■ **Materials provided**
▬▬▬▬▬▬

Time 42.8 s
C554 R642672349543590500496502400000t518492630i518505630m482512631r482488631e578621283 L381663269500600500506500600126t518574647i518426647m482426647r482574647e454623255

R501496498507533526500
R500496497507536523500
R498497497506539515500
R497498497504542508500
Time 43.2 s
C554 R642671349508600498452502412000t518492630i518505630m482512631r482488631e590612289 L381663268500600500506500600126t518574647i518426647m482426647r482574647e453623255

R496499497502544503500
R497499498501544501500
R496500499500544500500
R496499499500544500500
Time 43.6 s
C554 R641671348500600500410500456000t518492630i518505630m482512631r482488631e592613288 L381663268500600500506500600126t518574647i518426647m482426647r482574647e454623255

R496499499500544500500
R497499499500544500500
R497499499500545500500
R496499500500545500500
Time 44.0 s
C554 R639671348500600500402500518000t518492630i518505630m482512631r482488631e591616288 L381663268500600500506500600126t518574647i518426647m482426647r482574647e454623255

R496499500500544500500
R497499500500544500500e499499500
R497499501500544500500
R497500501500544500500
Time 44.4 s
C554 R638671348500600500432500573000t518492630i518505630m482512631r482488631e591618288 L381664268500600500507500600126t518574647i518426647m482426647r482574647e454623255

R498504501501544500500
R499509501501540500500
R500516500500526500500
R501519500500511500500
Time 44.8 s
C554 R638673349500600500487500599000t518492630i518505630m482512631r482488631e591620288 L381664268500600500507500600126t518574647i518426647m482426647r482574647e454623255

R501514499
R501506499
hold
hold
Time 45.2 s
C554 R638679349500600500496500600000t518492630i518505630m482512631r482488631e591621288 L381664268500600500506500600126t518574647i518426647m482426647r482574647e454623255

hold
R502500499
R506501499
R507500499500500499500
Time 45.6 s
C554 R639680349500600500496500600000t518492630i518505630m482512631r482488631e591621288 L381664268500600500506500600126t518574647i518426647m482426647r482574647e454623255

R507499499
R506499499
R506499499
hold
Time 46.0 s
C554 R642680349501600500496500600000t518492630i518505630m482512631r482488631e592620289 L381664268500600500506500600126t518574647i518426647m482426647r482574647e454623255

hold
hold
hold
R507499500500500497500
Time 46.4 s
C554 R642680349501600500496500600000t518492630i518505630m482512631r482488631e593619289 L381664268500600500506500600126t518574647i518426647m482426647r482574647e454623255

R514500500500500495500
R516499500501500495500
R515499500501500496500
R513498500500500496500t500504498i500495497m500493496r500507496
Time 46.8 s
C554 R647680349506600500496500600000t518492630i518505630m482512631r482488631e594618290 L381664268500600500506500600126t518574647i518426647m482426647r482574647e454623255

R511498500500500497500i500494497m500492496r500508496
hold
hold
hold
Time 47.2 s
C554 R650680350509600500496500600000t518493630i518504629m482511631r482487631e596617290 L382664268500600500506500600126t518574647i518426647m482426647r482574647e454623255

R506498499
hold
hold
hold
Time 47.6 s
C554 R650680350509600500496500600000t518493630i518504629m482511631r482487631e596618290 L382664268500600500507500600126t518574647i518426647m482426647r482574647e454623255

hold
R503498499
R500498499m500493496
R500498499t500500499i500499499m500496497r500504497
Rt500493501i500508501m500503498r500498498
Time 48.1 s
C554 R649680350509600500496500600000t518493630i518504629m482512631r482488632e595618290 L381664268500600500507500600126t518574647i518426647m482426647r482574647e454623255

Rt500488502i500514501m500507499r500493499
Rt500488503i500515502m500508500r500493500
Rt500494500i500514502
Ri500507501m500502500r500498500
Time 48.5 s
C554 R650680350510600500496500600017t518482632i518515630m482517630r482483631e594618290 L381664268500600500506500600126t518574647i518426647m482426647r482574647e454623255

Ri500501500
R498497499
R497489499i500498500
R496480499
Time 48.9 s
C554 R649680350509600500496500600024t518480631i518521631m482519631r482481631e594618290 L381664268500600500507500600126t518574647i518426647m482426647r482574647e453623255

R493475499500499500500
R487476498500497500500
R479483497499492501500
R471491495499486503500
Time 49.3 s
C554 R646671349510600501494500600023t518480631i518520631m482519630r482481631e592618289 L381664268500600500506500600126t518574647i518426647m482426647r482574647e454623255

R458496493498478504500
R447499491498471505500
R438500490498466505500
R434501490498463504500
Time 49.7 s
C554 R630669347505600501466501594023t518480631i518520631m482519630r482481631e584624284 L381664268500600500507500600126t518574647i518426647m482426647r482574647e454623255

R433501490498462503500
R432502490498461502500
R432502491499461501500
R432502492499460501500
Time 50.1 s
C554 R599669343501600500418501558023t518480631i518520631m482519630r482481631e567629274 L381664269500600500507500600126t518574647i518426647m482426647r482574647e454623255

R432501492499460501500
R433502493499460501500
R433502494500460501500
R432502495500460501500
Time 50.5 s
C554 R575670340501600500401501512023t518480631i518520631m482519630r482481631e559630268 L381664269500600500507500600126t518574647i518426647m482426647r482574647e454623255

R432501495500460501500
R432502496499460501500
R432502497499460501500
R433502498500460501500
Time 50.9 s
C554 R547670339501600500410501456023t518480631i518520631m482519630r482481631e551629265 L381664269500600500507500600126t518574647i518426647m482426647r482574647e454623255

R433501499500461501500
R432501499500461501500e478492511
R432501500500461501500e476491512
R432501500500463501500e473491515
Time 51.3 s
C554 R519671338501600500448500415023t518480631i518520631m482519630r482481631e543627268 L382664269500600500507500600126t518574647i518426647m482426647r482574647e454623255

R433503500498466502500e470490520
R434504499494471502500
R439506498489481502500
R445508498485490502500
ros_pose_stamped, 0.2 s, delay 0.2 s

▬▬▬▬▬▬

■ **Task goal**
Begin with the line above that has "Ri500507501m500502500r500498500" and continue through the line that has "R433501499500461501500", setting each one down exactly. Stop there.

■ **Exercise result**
Ri500507501m500502500r500498500
Time 48.5 s
C554 R650680350510600500496500600017t518482632i518515630m482517630r482483631e594618290 L381664268500600500506500600126t518574647i518426647m482426647r482574647e454623255

Ri500501500
R498497499
R497489499i500498500
R496480499
Time 48.9 s
C554 R649680350509600500496500600024t518480631i518521631m482519631r482481631e594618290 L381664268500600500507500600126t518574647i518426647m482426647r482574647e453623255

R493475499500499500500
R487476498500497500500
R479483497499492501500
R471491495499486503500
Time 49.3 s
C554 R646671349510600501494500600023t518480631i518520631m482519630r482481631e592618289 L381664268500600500506500600126t518574647i518426647m482426647r482574647e454623255

R458496493498478504500
R447499491498471505500
R438500490498466505500
R434501490498463504500
Time 49.7 s
C554 R630669347505600501466501594023t518480631i518520631m482519630r482481631e584624284 L381664268500600500507500600126t518574647i518426647m482426647r482574647e454623255

R433501490498462503500
R432502490498461502500
R432502491499461501500
R432502492499460501500
Time 50.1 s
C554 R599669343501600500418501558023t518480631i518520631m482519630r482481631e567629274 L381664269500600500507500600126t518574647i518426647m482426647r482574647e454623255

R432501492499460501500
R433502493499460501500
R433502494500460501500
R432502495500460501500
Time 50.5 s
C554 R575670340501600500401501512023t518480631i518520631m482519630r482481631e559630268 L381664269500600500507500600126t518574647i518426647m482426647r482574647e454623255

R432501495500460501500
R432502496499460501500
R432502497499460501500
R433502498500460501500
Time 50.9 s
C554 R547670339501600500410501456023t518480631i518520631m482519630r482481631e551629265 L381664269500600500507500600126t518574647i518426647m482426647r482574647e454623255

R433501499500461501500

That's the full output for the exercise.